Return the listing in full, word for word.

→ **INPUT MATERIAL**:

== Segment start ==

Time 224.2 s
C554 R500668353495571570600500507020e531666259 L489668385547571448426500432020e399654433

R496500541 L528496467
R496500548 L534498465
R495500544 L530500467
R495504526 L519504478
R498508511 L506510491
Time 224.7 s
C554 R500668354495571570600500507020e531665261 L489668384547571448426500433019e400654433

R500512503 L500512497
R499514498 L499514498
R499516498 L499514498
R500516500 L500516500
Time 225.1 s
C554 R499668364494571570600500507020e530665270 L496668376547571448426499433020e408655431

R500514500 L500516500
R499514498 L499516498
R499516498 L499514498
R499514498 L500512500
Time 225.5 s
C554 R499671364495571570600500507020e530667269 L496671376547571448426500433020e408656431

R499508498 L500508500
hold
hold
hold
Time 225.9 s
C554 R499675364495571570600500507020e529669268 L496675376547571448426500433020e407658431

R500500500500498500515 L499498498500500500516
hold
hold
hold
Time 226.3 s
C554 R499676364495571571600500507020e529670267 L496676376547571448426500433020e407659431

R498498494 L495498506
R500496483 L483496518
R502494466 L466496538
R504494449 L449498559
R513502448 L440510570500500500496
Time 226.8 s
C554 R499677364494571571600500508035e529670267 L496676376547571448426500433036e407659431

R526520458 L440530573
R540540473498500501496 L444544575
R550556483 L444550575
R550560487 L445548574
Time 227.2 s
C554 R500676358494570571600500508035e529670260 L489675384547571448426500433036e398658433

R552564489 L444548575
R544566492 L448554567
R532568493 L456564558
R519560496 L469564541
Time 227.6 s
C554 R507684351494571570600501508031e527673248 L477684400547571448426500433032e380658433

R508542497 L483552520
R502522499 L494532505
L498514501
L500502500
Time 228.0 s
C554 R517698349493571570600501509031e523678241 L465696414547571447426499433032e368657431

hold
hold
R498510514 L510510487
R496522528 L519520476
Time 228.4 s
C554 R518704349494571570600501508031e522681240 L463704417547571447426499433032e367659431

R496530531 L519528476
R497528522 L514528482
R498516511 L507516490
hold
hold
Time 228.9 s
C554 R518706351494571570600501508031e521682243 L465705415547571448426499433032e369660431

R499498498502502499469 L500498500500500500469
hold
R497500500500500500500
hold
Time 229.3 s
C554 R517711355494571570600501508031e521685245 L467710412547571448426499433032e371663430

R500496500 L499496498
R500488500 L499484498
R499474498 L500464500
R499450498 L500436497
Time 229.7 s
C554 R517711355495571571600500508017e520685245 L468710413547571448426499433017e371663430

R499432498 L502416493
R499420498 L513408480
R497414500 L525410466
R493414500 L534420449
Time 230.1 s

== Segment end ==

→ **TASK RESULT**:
Time 224.2 s
C554 R500668353495571570600500507020e531666259 L489668385547571448426500432020e399654433

R496500541 L528496467
R496500548 L534498465
R495500544 L530500467
R495504526 L519504478
R498508511 L506510491
Time 224.7 s
C554 R500668354495571570600500507020e531665261 L489668384547571448426500433019e400654433

R500512503 L500512497
R499514498 L499514498
R499516498 L499514498
R500516500 L500516500
Time 225.1 s
C554 R499668364494571570600500507020e530665270 L496668376547571448426499433020e408655431

R500514500 L500516500
R499514498 L499516498
R499516498 L499514498
R499514498 L500512500
Time 225.5 s
C554 R499671364495571570600500507020e530667269 L496671376547571448426500433020e408656431

R499508498 L500508500
hold
hold
hold
Time 225.9 s
C554 R499675364495571570600500507020e529669268 L496675376547571448426500433020e407658431

R500500500500498500515 L499498498500500500516
hold
hold
hold
Time 226.3 s
C554 R499676364495571571600500507020e529670267 L496676376547571448426500433020e407659431

R498498494 L495498506
R500496483 L483496518
R502494466 L466496538
R504494449 L449498559
R513502448 L440510570500500500496
Time 226.8 s
C554 R499677364494571571600500508035e529670267 L496676376547571448426500433036e407659431

R526520458 L440530573
R540540473498500501496 L444544575
R550556483 L444550575
R550560487 L445548574
Time 227.2 s
C554 R500676358494570571600500508035e529670260 L489675384547571448426500433036e398658433

R552564489 L444548575
R544566492 L448554567
R532568493 L456564558
R519560496 L469564541
Time 227.6 s
C554 R507684351494571570600501508031e527673248 L477684400547571448426500433032e380658433

R508542497 L483552520
R502522499 L494532505
L498514501
L500502500
Time 228.0 s
C554 R517698349493571570600501509031e523678241 L465696414547571447426499433032e368657431

hold
hold
R498510514 L510510487
R496522528 L519520476
Time 228.4 s
C554 R518704349494571570600501508031e522681240 L463704417547571447426499433032e367659431

R496530531 L519528476
R497528522 L514528482
R498516511 L507516490
hold
hold
Time 228.9 s
C554 R518706351494571570600501508031e521682243 L465705415547571448426499433032e369660431

R499498498502502499469 L500498500500500500469
hold
R497500500500500500500
hold
Time 229.3 s
C554 R517711355494571570600501508031e521685245 L467710412547571448426499433032e371663430

R500496500 L499496498
R500488500 L499484498
R499474498 L500464500
R499450498 L500436497
Time 229.7 s
C554 R517711355495571571600500508017e520685245 L468710413547571448426499433017e371663430

R499432498 L502416493
R499420498 L513408480
R497414500 L525410466
R493414500 L534420449
Time 230.1 s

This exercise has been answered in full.